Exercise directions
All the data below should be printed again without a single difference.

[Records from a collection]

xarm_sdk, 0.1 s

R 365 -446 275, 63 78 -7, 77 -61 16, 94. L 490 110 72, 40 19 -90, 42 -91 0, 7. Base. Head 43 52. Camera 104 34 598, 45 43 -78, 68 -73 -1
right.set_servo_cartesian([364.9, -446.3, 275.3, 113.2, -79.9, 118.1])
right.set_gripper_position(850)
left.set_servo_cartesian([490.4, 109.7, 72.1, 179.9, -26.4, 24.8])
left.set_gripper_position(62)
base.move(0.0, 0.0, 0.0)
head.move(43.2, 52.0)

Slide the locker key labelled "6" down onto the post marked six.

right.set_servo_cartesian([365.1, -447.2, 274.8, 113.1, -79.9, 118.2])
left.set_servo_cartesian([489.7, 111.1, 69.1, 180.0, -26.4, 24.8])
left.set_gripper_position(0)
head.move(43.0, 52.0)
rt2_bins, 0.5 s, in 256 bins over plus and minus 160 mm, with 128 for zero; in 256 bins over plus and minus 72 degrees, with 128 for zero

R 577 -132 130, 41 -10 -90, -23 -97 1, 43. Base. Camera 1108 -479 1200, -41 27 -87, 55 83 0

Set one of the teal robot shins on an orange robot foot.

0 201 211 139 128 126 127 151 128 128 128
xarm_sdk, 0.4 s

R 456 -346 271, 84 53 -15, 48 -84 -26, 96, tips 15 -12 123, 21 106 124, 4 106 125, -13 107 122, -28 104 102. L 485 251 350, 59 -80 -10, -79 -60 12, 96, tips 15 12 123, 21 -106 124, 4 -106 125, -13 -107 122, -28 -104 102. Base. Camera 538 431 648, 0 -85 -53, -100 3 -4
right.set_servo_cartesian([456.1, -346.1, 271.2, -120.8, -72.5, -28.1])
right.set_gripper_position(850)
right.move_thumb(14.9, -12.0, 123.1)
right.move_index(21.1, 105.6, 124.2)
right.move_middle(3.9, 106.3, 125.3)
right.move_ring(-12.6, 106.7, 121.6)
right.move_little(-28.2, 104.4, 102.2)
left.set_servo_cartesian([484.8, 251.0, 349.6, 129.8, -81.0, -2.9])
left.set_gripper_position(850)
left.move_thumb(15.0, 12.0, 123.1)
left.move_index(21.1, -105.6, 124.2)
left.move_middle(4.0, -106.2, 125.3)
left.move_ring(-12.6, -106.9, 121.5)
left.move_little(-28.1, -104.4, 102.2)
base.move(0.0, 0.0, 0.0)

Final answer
xarm_sdk, 0.1 s

R 365 -446 275, 63 78 -7, 77 -61 16, 94. L 490 110 72, 40 19 -90, 42 -91 0, 7. Base. Head 43 52. Camera 104 34 598, 45 43 -78, 68 -73 -1
right.set_servo_cartesian([364.9, -446.3, 275.3, 113.2, -79.9, 118.1])
right.set_gripper_position(850)
left.set_servo_cartesian([490.4, 109.7, 72.1, 179.9, -26.4, 24.8])
left.set_gripper_position(62)
base.move(0.0, 0.0, 0.0)
head.move(43.2, 52.0)

Slide the locker key labelled "6" down onto the post marked six.

right.set_servo_cartesian([365.1, -447.2, 274.8, 113.1, -79.9, 118.2])
left.set_servo_cartesian([489.7, 111.1, 69.1, 180.0, -26.4, 24.8])
left.set_gripper_position(0)
head.move(43.0, 52.0)
rt2_bins, 0.5 s, in 256 bins over plus and minus 160 mm, with 128 for zero; in 256 bins over plus and minus 72 degrees, with 128 for zero

R 577 -132 130, 41 -10 -90, -23 -97 1, 43. Base. Camera 1108 -479 1200, -41 27 -87, 55 83 0

Set one of the teal robot shins on an orange robot foot.

0 201 211 139 128 126 127 151 128 128 128
xarm_sdk, 0.4 s

R 456 -346 271, 84 53 -15, 48 -84 -26, 96, tips 15 -12 123, 21 106 124, 4 106 125, -13 107 122, -28 104 102. L 485 251 350, 59 -80 -10, -79 -60 12, 96, tips 15 12 123, 21 -106 124, 4 -106 125, -13 -107 122, -28 -104 102. Base. Camera 538 431 648, 0 -85 -53, -100 3 -4
right.set_servo_cartesian([456.1, -346.1, 271.2, -120.8, -72.5, -28.1])
right.set_gripper_position(850)
right.move_thumb(14.9, -12.0, 123.1)
right.move_index(21.1, 105.6, 124.2)
right.move_middle(3.9, 106.3, 125.3)
right.move_ring(-12.6, 106.7, 121.6)
right.move_little(-28.2, 104.4, 102.2)
left.set_servo_cartesian([484.8, 251.0, 349.6, 129.8, -81.0, -2.9])
left.set_gripper_position(850)
left.move_thumb(15.0, 12.0, 123.1)
left.move_index(21.1, -105.6, 124.2)
left.move_middle(4.0, -106.2, 125.3)
left.move_ring(-12.6, -106.9, 121.5)
left.move_little(-28.1, -104.4, 102.2)
base.move(0.0, 0.0, 0.0)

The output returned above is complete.